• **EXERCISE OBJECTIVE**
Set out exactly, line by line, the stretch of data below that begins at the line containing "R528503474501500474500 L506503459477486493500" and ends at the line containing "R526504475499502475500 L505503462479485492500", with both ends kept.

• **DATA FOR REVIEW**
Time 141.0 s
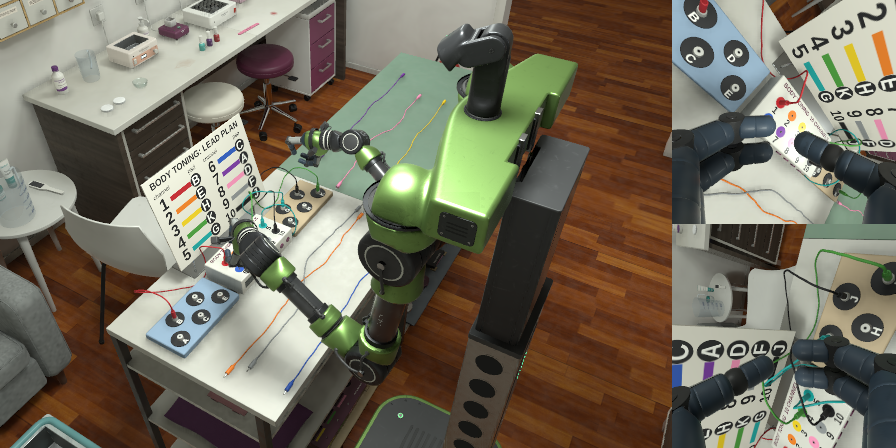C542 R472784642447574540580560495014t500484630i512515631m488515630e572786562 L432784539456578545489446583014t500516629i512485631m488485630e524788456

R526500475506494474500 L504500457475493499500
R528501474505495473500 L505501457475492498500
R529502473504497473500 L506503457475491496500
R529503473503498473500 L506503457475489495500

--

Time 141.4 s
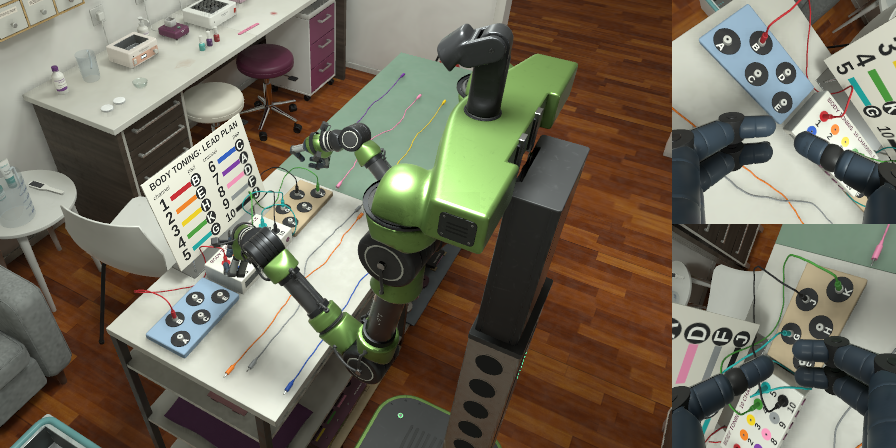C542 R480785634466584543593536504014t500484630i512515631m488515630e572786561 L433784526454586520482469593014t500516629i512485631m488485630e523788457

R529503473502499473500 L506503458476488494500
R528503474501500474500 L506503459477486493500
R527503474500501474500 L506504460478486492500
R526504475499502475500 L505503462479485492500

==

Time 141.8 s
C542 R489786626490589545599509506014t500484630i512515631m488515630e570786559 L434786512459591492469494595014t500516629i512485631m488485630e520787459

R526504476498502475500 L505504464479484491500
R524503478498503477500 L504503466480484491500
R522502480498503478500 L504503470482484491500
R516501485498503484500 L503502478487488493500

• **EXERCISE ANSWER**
R528503474501500474500 L506503459477486493500
R527503474500501474500 L506504460478486492500
R526504475499502475500 L505503462479485492500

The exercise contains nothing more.